Moonlight on Nightingale Way

T

 

he day after Maia’s irresponsible venture to the nightclub – which I now realized was a deliberate act to get Logan and me in the same place because she wanted us to be a couple, and I still didn’t know how to talk to Logan about it – I was in my sitting room with my laptop doing one last read-through of a manuscript before I returned it to the author. In a moment of procrastination I flicked to my home page and a news article jumped out at me.

 

 

 

DANIELLE BENTLEY’S CANCER FIGHT?

 

 

 

My heart leapt into my throat as I clicked on the headline.

 

There was a picture of Gabriel and Danielle Bentley up in the corner of the article. They were both dressed in evening clothes, suggesting they’d been at some well-to-do event. Gabriel, as always, wore a solemn expression on his handsome, rugged face. There was more gray in the hair combed precisely back from his temple than I remembered and a few more lines at the corners of his eyes and around his mouth. As always, he was dressed immaculately in a tailored tux from some expensive designer.

 

All the old feelings of neglect, rejection, and anger flooded me as I stared at the picture of my mother and father.
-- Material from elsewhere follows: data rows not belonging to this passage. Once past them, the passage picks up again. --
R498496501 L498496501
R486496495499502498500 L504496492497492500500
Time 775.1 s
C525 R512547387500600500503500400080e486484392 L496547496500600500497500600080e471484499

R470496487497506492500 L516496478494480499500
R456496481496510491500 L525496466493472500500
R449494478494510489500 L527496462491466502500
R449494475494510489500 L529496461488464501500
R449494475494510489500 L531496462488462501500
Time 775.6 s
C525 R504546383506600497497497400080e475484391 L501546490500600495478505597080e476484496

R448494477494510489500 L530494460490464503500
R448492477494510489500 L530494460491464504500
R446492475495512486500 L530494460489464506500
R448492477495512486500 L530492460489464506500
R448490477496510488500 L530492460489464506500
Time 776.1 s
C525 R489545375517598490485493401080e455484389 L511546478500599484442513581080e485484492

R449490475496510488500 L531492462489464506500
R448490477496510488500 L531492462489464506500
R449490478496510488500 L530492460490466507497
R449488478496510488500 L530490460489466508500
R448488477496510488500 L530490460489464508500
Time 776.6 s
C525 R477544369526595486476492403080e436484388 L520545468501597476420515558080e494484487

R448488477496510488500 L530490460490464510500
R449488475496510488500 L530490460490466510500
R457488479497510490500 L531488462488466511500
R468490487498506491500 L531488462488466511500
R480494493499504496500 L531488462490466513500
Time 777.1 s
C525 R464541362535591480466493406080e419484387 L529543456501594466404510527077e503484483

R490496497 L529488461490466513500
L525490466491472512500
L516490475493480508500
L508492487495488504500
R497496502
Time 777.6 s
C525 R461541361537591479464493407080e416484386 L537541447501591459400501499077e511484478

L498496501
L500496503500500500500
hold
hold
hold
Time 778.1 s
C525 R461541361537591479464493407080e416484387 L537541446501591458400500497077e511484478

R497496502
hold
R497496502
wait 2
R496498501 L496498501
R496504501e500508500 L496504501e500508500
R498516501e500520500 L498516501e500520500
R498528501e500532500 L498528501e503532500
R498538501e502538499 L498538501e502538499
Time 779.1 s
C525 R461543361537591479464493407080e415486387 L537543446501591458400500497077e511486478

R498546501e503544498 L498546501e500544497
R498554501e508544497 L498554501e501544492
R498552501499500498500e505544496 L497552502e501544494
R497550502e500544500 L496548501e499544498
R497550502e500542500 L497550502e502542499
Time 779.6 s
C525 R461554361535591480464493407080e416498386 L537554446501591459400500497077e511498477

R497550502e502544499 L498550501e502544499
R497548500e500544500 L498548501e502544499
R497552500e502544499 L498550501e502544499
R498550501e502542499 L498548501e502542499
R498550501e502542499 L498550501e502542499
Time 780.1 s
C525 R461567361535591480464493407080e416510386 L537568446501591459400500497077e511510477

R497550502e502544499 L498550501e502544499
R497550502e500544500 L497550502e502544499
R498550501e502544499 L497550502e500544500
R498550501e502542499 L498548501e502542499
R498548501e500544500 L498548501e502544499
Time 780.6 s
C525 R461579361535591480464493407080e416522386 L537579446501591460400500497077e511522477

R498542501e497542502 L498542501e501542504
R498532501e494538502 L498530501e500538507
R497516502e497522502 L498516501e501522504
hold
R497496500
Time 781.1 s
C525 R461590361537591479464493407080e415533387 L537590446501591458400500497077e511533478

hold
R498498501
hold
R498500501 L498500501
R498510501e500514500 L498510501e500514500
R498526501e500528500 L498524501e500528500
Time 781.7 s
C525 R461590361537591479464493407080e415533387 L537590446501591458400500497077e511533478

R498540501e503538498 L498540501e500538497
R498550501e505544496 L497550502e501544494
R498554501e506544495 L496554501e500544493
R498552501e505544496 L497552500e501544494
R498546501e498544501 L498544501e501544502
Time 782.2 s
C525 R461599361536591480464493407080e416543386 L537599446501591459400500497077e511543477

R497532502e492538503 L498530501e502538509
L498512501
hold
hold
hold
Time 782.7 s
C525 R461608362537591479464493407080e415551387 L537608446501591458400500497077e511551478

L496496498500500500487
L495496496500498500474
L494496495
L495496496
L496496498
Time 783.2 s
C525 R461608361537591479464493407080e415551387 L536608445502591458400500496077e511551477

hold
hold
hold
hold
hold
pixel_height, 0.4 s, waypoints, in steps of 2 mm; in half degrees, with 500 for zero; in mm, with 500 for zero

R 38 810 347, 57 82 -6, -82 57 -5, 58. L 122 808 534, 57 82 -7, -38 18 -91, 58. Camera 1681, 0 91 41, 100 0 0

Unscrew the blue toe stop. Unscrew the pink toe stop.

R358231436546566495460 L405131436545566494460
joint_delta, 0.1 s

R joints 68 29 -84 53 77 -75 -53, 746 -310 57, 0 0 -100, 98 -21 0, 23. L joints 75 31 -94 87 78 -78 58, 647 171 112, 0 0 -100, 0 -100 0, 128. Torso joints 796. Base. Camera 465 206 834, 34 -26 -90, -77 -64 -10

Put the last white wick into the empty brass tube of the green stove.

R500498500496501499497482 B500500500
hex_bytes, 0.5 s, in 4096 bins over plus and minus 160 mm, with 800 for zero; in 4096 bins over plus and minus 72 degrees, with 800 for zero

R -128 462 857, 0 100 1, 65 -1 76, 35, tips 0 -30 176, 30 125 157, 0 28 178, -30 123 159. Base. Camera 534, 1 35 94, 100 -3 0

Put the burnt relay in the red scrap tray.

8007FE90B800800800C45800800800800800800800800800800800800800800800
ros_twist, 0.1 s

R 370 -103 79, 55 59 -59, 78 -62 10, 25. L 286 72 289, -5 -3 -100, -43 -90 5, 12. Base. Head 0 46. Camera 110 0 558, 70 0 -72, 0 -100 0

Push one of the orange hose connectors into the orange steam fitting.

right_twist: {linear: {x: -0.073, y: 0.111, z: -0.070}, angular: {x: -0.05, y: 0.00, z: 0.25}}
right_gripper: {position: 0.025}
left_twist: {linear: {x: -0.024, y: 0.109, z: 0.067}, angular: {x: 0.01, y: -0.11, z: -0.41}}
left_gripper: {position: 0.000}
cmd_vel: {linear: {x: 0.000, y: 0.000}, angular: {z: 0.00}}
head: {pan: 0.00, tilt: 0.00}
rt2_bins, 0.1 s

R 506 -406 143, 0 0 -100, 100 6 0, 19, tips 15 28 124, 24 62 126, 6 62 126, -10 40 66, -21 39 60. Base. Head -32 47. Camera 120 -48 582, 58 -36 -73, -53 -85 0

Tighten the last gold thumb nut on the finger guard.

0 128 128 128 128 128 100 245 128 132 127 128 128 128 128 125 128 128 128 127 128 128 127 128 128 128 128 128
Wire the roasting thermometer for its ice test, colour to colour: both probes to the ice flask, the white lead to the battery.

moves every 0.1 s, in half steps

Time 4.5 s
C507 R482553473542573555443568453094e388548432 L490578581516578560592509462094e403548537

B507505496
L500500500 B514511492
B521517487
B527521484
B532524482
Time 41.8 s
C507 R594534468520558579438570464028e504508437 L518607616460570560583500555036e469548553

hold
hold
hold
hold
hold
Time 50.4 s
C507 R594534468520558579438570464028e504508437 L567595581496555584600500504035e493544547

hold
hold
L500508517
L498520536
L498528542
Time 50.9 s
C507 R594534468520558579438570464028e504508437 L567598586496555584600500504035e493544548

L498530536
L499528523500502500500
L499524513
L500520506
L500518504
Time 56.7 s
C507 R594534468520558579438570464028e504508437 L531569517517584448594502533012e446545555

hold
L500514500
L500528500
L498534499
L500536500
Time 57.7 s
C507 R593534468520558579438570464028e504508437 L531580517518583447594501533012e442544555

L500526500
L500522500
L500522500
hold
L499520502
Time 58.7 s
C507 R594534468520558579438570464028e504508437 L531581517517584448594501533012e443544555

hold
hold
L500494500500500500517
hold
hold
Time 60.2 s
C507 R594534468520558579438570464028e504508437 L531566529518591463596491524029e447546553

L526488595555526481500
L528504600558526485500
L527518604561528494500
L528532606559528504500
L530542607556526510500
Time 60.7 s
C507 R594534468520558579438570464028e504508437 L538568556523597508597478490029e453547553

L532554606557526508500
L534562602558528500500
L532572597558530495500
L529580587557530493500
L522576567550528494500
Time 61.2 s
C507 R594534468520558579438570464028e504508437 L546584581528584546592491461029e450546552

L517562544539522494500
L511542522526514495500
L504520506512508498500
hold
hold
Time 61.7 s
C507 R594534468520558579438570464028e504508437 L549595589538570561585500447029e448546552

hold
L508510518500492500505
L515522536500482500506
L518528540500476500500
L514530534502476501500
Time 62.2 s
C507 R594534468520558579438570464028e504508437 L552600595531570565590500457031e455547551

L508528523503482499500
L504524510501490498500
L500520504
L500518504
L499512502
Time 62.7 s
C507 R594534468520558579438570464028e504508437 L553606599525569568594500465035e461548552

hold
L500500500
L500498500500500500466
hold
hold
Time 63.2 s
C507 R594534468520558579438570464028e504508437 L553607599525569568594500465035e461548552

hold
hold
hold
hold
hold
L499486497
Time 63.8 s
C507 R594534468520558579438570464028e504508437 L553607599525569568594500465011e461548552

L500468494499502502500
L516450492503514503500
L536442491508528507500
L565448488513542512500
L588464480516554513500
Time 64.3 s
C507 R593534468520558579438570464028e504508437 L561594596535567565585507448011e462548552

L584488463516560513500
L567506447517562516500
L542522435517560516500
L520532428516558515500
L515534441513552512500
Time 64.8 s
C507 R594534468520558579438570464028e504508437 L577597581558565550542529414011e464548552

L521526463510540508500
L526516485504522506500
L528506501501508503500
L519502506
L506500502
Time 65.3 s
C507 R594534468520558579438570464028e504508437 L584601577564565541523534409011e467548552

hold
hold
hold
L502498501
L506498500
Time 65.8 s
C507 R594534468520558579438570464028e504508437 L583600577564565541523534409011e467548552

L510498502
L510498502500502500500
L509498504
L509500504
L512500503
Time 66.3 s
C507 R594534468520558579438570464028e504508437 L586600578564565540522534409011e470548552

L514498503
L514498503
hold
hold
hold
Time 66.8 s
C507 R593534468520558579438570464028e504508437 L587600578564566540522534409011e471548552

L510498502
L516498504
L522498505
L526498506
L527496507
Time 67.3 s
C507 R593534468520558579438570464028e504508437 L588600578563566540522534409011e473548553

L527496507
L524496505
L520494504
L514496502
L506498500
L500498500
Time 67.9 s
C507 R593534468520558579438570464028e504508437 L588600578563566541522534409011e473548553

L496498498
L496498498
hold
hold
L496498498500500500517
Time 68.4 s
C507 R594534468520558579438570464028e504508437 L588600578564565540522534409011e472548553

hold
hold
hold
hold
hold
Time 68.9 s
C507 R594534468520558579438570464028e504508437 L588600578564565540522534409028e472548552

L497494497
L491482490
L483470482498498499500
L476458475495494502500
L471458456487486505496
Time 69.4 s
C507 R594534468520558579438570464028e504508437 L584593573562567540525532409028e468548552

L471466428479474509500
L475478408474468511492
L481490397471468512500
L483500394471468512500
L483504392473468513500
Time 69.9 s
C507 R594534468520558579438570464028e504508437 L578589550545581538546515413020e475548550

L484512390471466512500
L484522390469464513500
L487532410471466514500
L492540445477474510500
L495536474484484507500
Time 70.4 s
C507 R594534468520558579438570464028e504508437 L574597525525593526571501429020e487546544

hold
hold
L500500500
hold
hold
And just as suddenly as I was hit with the overwhelming crush of them, I was hit with the massive feeling of failure.

 

I’d truly thought they didn’t have that power over me anymore. Or at least not so much.

 

But there they were on my screen, and I felt like the little girl they’d abandoned all over again.

 

My eyes scanned the tabloid article.

 

Inside sources have revealed that the wife of world-renowned London-based media tycoon and business entrepreneur Gabriel Bentley has been diagnosed with breast cancer. A spokesperson for the family has neither confirmed nor denied the rumor.

 

I knew what that meant. It meant my mother was sick and she didn’t want anyone to know she was infallible.

 

The same inside sources also revealed that estranged daughter, Gracelyn Bentley, has still not returned to the homestead to be by her mother’s side. Rumors surrounding Gracelyn Bentley’s split from the family have circulated for years, but as yet the truth behind her departure remains within the family fold.

 

In a state of shock I somehow got myself to the bathroom. I felt the bile rise up in my throat and flipped the lid on the toilet seat. I coughed it up, but no vomit followed it despite the roiling in my stomach.

 

A cold sweat broke out over my skin, and I flopped back against the bathroom wall, pulling my knees up to my chin. I couldn’t stop trembling.

 

I wished I could stop trembling.

 

Stop trembling!

 

My mother had cancer. Possibly dying?

 

And now the press were finally interested to know where the Bentleys’ only daughter, Gracelyn Bentley, had disappeared to. I knew there had been rumors at first – family staff who couldn’t keep their mouths shut, most likely – but after a while the press weren’t really that interested. There were children of British rock stars up to far more scandalous and nefarious things, whereas Gracelyn Bentley was the quiet, studious girl with doe eyes who didn’t do anything of significance to capture their attention.

 

That’s how Gracelyn had been described once in the press.

 

But I wasn’t Gracelyn Bentley anymore. I’d legally changed my name to Grace Farquhar. Though I imagined if the press were really interested, it would be easy enough to find me.

 

I shivered at the thought.

 

They wouldn’t find the girl with the doe eyes anymore.

 

I’d worked hard to become my own person and not a shadow of the girl lost in the manipulations, cruelty, and neglect of her family.

 

If the press went searching for Gracelyn… they went searching for a ghost.

 

Or was she?

 

I squeezed my eyes shut and tears leaked out under the light pressure. Just like that the sob rose up from deep in my gut and I couldn’t control it. I couldn’t stop it.

 

My mother most probably had cancer and my father hadn’t reached out to tell me. And he knew where I was; he knew my surname. Farquhar after my grandmother on my father’s side. She’d died when I was eight, but some of my happiest childhood memories were when I was with her. She represented real family to me. She represented everything I wanted and hoped to someday have for myself.

 

My mother had cancer and I couldn’t go to her because they hadn’t asked me to.

 

They didn’t want me to.

 

And the horrible, awful truth was… I didn’t know if I wanted to go to her.

 

All the ugly things she’d ever said came flooding over me…

 

“That’s right. Keep eating that piece of cake if you want to get fatter than you already are.”

 

“An A in history? And why would I care if you’re able to memorize facts about a bunch of people that are dead?”

 

“Don’t tell me you lost your virginity. He must have been desperate.”